Bazzite’s latest build focuses on real-world performance, hardware coverage, and long-term reliability. The update adds full support for Xbox Ally and Ally X handhelds, including RGB lighting, fan curve control, and back-button mapping.
Collaboration with AMD helped resolve long-standing sleep issues related to the Steam Deck chipset, while amplifier driver tuning improved audio clarity. Users of the Ally X should, however, keep volume under 80 percent to avoid speaker clipping, with a fix pending from Texas Instruments maintainers.
The update also enhances support for Lenovo’s Legion Go 2, introducing sleep and dual-controller gyro functionality.

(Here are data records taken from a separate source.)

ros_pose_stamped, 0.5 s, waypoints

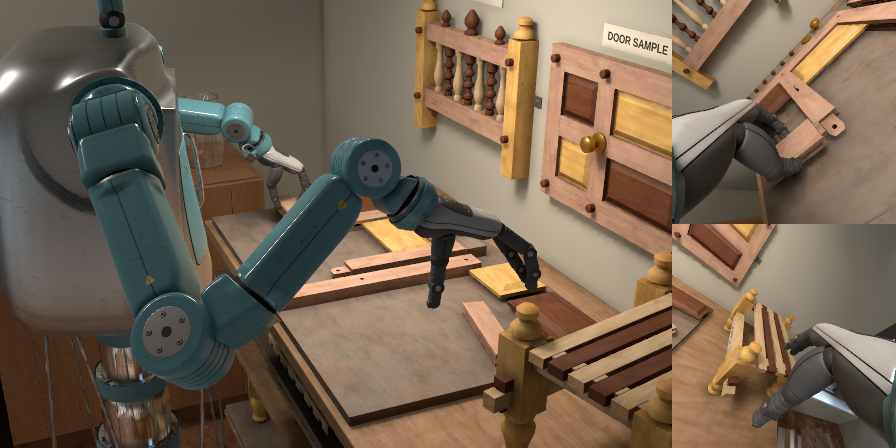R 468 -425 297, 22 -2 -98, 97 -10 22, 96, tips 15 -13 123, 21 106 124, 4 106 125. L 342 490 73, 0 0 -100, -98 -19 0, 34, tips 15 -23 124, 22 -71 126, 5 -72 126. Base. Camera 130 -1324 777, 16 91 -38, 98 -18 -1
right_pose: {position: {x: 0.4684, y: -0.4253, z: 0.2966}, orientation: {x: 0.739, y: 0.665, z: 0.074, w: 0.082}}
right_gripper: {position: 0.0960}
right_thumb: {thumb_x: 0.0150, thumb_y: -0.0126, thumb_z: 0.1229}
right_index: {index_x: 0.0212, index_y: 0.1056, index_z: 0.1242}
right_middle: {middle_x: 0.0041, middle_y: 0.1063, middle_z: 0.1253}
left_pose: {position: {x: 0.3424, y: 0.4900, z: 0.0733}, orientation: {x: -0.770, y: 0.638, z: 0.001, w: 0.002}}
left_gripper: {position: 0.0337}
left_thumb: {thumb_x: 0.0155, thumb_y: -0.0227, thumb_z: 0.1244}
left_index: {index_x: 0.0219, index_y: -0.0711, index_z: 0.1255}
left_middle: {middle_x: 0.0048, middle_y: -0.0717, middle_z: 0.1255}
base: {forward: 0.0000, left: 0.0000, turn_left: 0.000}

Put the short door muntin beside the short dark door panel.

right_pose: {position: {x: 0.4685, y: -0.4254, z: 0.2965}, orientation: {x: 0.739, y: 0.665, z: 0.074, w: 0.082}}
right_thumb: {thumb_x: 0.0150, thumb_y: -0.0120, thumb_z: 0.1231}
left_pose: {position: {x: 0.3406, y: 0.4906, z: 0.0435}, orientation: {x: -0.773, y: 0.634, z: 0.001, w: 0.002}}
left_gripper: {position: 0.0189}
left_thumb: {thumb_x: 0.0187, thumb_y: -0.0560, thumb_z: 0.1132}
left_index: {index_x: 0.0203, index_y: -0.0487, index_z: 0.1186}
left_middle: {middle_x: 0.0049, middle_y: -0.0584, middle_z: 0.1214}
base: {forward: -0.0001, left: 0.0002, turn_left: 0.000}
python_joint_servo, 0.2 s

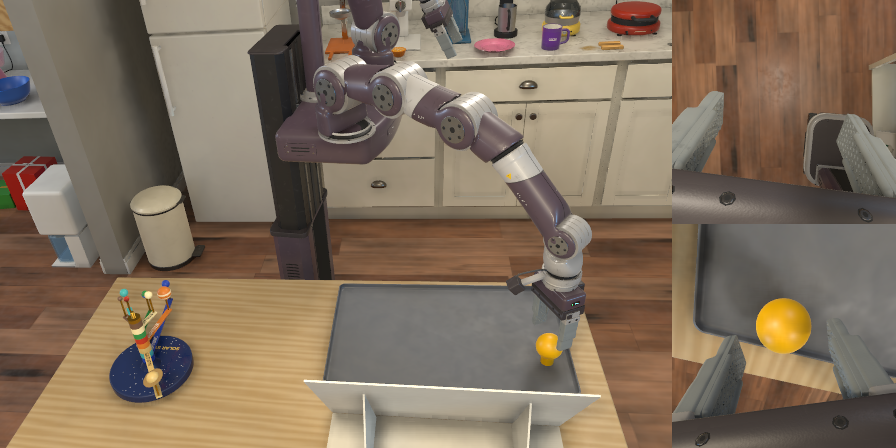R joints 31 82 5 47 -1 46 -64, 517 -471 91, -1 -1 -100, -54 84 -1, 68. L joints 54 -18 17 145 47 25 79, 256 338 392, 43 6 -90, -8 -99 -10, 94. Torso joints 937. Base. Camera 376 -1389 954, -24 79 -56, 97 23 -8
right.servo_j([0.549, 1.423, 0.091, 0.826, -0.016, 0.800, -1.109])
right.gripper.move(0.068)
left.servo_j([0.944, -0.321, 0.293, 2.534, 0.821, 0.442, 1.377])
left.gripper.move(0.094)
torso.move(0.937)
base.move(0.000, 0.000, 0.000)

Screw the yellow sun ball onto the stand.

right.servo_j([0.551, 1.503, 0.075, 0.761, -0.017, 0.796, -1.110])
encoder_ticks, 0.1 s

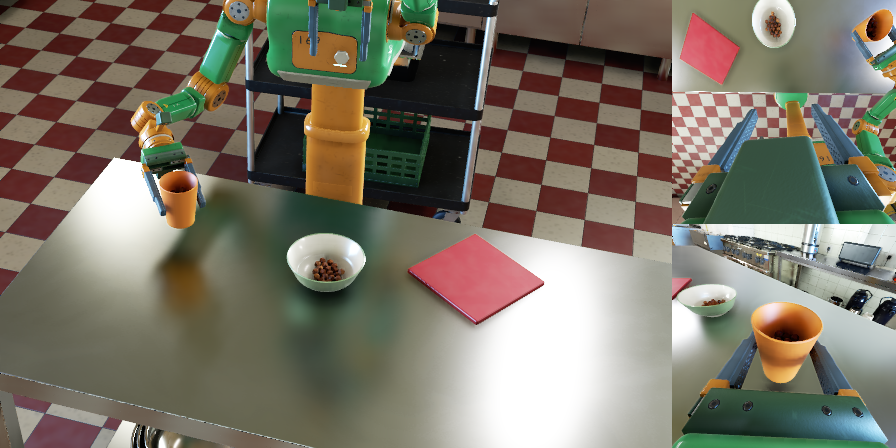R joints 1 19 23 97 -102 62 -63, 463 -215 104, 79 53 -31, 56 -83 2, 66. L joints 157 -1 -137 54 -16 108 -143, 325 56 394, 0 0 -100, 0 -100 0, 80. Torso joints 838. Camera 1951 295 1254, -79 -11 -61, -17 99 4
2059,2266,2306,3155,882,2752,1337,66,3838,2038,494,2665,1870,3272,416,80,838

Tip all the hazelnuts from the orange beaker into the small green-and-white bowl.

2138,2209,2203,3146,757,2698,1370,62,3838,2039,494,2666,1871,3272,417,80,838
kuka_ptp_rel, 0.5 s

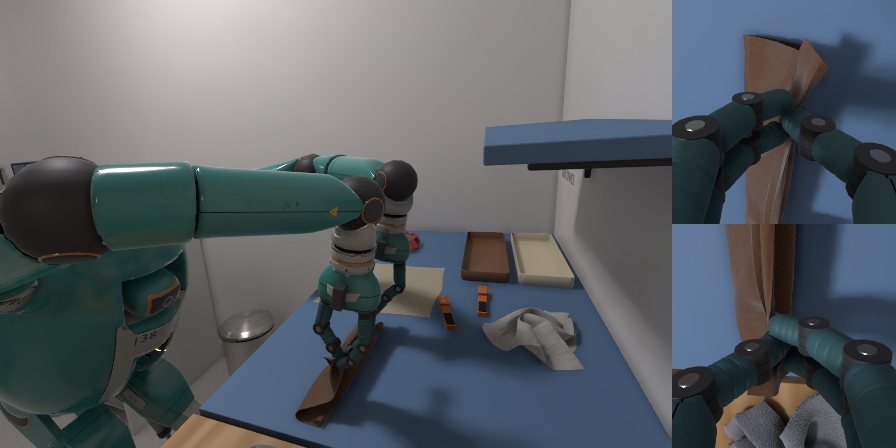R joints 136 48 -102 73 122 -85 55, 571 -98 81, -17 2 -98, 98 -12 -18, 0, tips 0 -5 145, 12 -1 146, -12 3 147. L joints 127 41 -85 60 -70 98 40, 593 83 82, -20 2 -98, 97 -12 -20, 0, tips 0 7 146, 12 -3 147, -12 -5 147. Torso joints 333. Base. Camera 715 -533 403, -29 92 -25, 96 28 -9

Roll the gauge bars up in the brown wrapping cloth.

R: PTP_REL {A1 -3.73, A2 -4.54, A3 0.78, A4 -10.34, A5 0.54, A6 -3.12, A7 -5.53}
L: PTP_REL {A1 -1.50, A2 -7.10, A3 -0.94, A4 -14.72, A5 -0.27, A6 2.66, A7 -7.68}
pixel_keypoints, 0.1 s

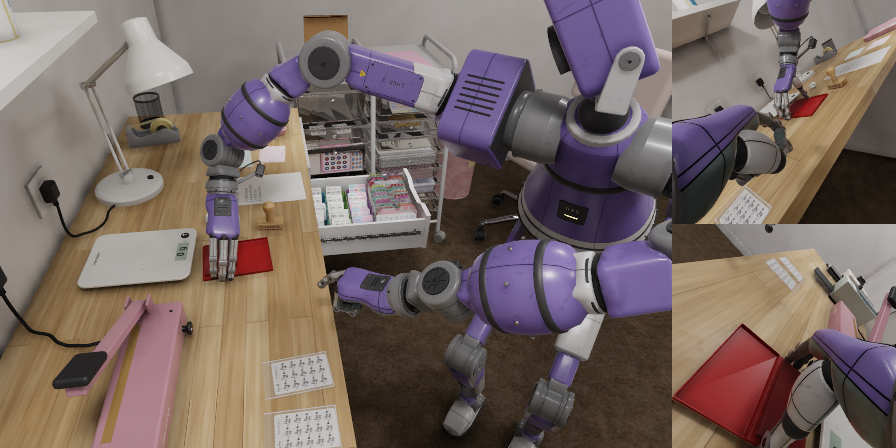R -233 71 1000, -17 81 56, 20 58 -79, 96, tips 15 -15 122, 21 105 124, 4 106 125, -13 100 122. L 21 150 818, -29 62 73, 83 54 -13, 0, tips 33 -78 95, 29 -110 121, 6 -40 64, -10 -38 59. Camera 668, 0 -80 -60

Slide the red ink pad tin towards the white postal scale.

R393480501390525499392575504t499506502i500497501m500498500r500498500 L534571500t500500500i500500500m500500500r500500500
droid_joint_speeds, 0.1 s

HDR PQ remains unavailable for now, as do two new d-pad buttons.
Meanwhile, OneXPlayer X1 Air owners gain RGB and controller integration, though only two TDP profiles 15 W and 25 W are active via the Turbo button. Bazzite has also added support for the SuiPlay0X1, aimed at users seeking a Web2-style gaming experience.
On the GPU side, Bazzite delivers long-term stability for Nvidia closed drivers supporting GPUs up to the GTX 1000 series. Thanks to a new kernel build process, the platform now maintains dual driver modules and a dedicated Nvidia drivers mirror, keeping the 580 LTS driver available indefinitely with three years of security updates.
While Nvidia’s upcoming 590 driver drops legacy card support, Bazzite ensures older GPUs remain fully functional. The team encourages Bluefin and Aurora users relying on closed drivers to migrate, as those projects plan to phase out that support.
With Fedora 43 at its core, the new release ships GNOME 49 and KDE Plasma 6.4.5, with KDE 6.5 expected soon. The Bazaar app center has also been refreshed, improving memory efficiency, refining the Flathub interface, and delivering faster, smoother navigation across packages.
Peripheral support gets a serious boost, too. Bazzite adds new steering-wheel drivers Thrustmaster (hid-tmff2, t150_driver), Logitech (new-lg4ff), and FANATEC (hid-fanatecff) plus Oversteer integration for fine tuning profiles directly through Bazaar.
Some older features have been retired for efficiency. ASUS and Surface images are now merged into the mainline builds, simplifying maintenance. ASUS users lose asusctl but retain RGB brightness and power controls, while Z13 owners keep fan-curve options through the handheld daemon.
LatencyFleX has been removed due to redundancy with AMD Anti-Lag, and the KDE Wallpaper Engine Plugin was dropped for stability reasons, though it can still be reinstalled via command line.